Some of the Mondrian classes are instrumented with Apache Log4J Loggers. For some of these classes there are certain logging setting that provide information for not just the code developer but also for someone setting up a Mondrian installation. The following is a list of some of those log setting and the associated information.
Category |
Level |
Description |
mondrian.rolap.aggmatcher.AggTableManager
|
INFO |
A list of the RolapStar fact table names (aliases) and for each fact table, a list of all of its associated aggregate tables. |
mondrian.rolap.aggmatcher.AggTableManager
|
DEBUG |
A verbose output of all RolapStar fact tables, their measures columns, and dimension tables and columnns, along with all of each fact table's aggregate tables, columns and dimension tables. |
mondrian.rolap.aggmatcher.DefaultDef
|
DEBUG |
For each candidate aggregate table, the Matcher regular expressions for matching: table name and the fact count, foreign key, level and measure columns. Helpful in finding out why an aggregate table was not recognized. |
mondrian.rolap.agg.AggregationManager
|
DEBUG |
For each aggregate Sql query, if an aggregate table can be used to fulfill the query, which aggregate it was along with bitKeys and column names. |
mondrian.rolap.RolapUtil
|
DEBUG |
Prints out all Sql statements and their execution time.

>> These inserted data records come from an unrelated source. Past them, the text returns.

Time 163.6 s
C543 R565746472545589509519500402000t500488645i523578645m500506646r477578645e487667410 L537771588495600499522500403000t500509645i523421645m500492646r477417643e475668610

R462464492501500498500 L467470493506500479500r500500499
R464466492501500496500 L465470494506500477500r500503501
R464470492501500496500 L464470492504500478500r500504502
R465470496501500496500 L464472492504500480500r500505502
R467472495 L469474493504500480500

If one set the Mondrian property,
mondrian.rolap.generate.formatted.sql
to true, then the Sql is pretty printed (very nice).
|
mondrian.rolap.RolapConnection
|
DEBUG |
Prints out each MDX query prior to its execution. (No pretty printing, sigh.) |
mondrian.rolap.RolapSchema
|
DEBUG |
Prints out each Rolap Schema as it is being loaded. |
There are more classes with logging, but their logging is at a lower, more detailed level of more use to code developers.

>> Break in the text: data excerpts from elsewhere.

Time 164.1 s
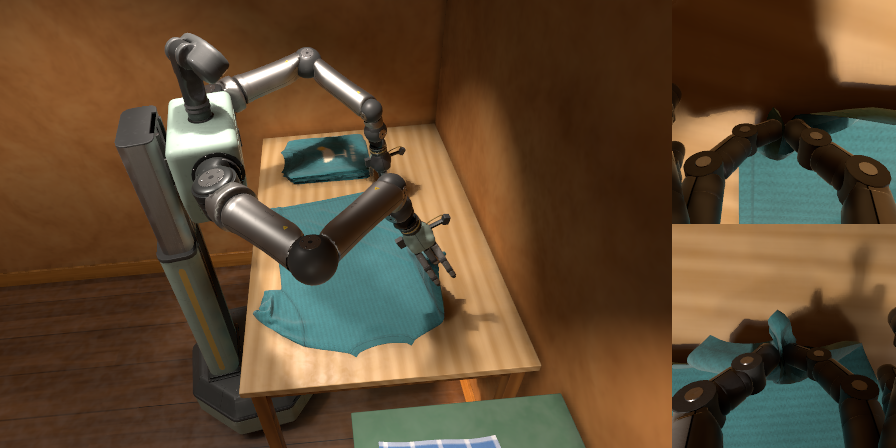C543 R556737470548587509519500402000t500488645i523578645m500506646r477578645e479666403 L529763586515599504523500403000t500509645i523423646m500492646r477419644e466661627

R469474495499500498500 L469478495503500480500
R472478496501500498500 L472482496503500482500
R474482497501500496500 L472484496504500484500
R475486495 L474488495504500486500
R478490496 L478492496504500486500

Log levels can be set in either a log4j.properties file or log4j.xml file. You have to make sure you tell Mondrian which one to use. For the log4j.properties, entries might look like:
log4j.category.mondrian.rolap.RolapConnection=DEBUG
log4j.category.mondrian.rolap.RolapUtil=DEBUG
while for the log4.xml:
<category name="mondrian.rolap.RolapConnection">
<priority value="DEBUG"/>
</category>
<category name="mondrian.rolap.RolapUtil">
<priority value="DEBUG"/>
</category>
The default Mondrian rules for recognizing aggregate tables
are specified by creating an instance of the rule schema
found in the file:
MONDRIAN_HOME/src/main/rolap/aggmatcher/DefaultRulesSchema.xml.

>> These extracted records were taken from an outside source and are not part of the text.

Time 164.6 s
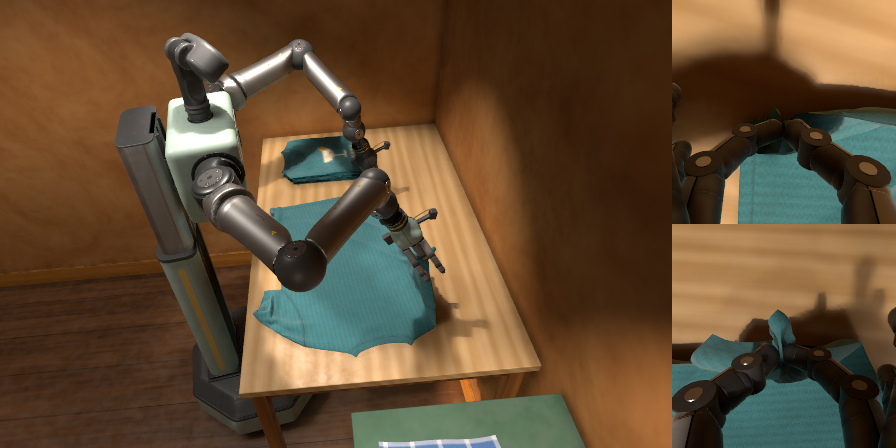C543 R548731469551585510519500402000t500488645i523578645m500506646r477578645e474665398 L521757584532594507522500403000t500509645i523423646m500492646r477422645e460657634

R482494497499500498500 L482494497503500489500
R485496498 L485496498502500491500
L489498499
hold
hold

The instance of this schema that is built into the
mondrian.jar
after a build is in the same directory,
MONDRIAN_HOME/src/main/rolap/aggmatcher/DefaultRules.xml.
There are six different default rules that are used to match and map
a candidate
aggregate table: table name, ignore column, fact count column, foreign
key column, level column and measure column. All of these rules are
defined by creating an instance of the DefaultRulesSchema.xml grammar.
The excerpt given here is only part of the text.